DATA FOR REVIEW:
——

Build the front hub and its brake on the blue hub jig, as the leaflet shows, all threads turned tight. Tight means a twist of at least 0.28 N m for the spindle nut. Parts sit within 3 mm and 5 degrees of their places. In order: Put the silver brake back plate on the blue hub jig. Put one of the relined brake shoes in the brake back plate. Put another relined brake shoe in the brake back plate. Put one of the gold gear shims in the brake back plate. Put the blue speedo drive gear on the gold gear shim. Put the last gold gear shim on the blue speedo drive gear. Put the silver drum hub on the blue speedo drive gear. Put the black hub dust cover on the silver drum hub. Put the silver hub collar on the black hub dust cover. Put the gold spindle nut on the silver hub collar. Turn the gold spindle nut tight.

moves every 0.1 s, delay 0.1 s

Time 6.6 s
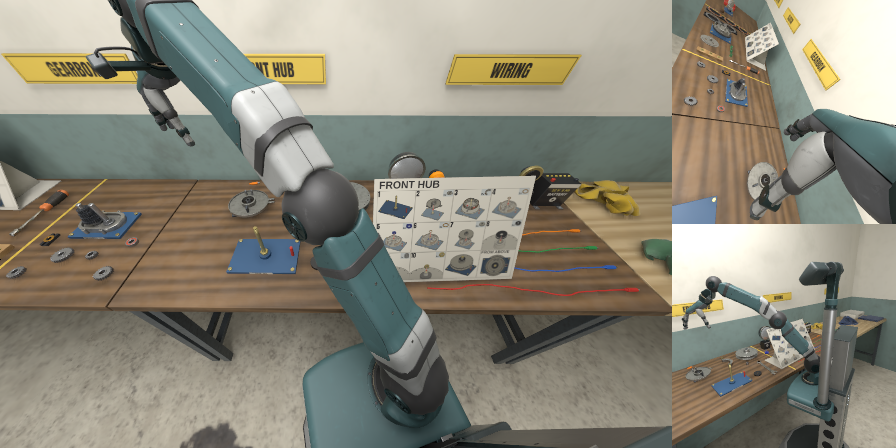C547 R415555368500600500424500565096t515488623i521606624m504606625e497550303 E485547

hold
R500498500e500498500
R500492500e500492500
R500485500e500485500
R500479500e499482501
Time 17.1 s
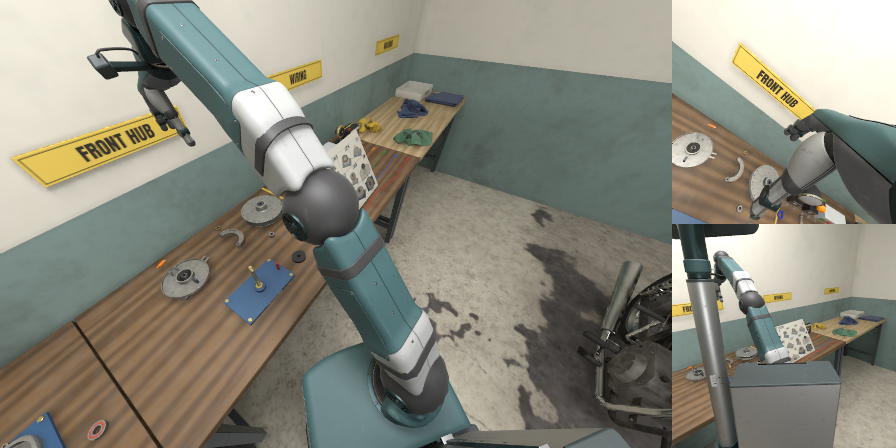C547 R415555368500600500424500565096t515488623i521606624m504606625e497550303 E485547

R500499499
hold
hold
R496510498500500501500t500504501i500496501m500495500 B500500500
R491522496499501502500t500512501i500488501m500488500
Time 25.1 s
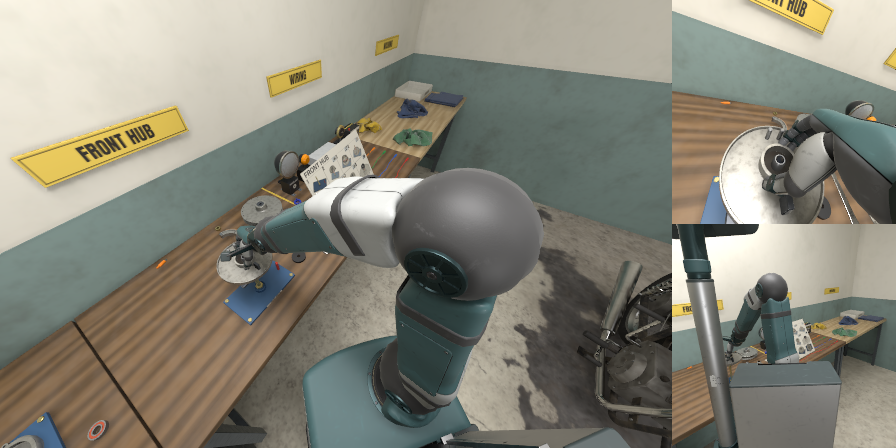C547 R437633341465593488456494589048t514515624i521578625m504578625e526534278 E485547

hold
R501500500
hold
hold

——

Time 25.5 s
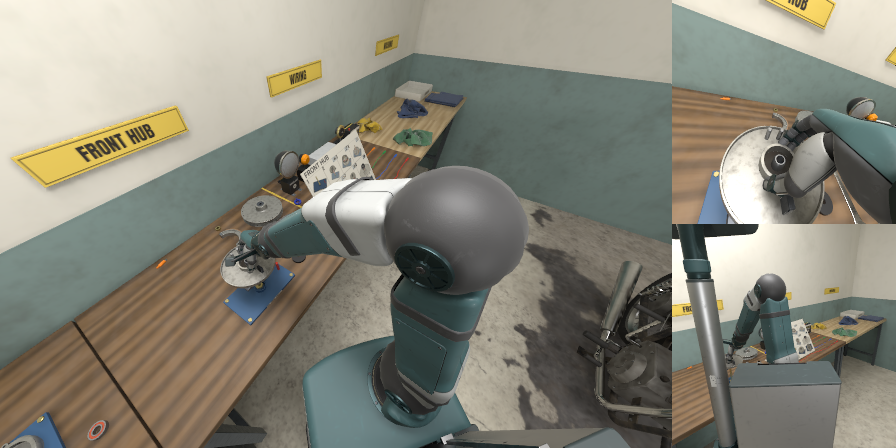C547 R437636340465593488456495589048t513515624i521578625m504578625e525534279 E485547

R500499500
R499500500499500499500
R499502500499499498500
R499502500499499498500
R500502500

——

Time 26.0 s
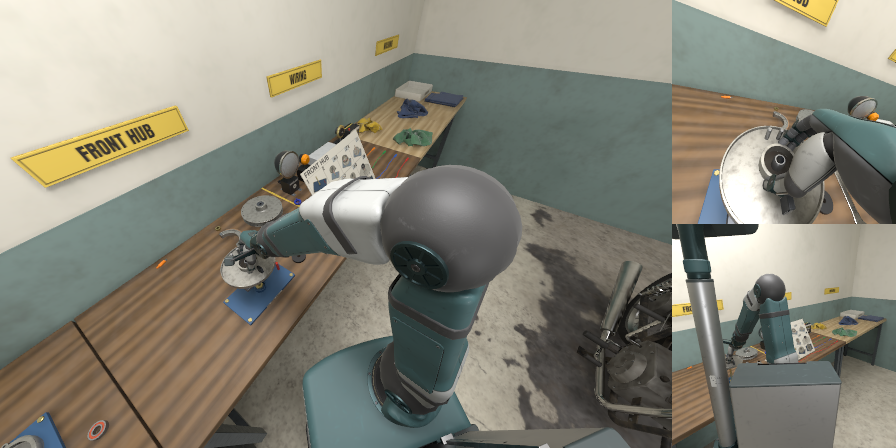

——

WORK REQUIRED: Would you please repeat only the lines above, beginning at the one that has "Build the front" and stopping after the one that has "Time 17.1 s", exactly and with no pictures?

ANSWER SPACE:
Build the front hub and its brake on the blue hub jig, as the leaflet shows, all threads turned tight. Tight means a twist of at least 0.28 N m for the spindle nut. Parts sit within 3 mm and 5 degrees of their places. In order: Put the silver brake back plate on the blue hub jig. Put one of the relined brake shoes in the brake back plate. Put another relined brake shoe in the brake back plate. Put one of the gold gear shims in the brake back plate. Put the blue speedo drive gear on the gold gear shim. Put the last gold gear shim on the blue speedo drive gear. Put the silver drum hub on the blue speedo drive gear. Put the black hub dust cover on the silver drum hub. Put the silver hub collar on the black hub dust cover. Put the gold spindle nut on the silver hub collar. Turn the gold spindle nut tight.

moves every 0.1 s, delay 0.1 s

Time 6.6 s
C547 R415555368500600500424500565096t515488623i521606624m504606625e497550303 E485547

hold
R500498500e500498500
R500492500e500492500
R500485500e500485500
R500479500e499482501
Time 17.1 s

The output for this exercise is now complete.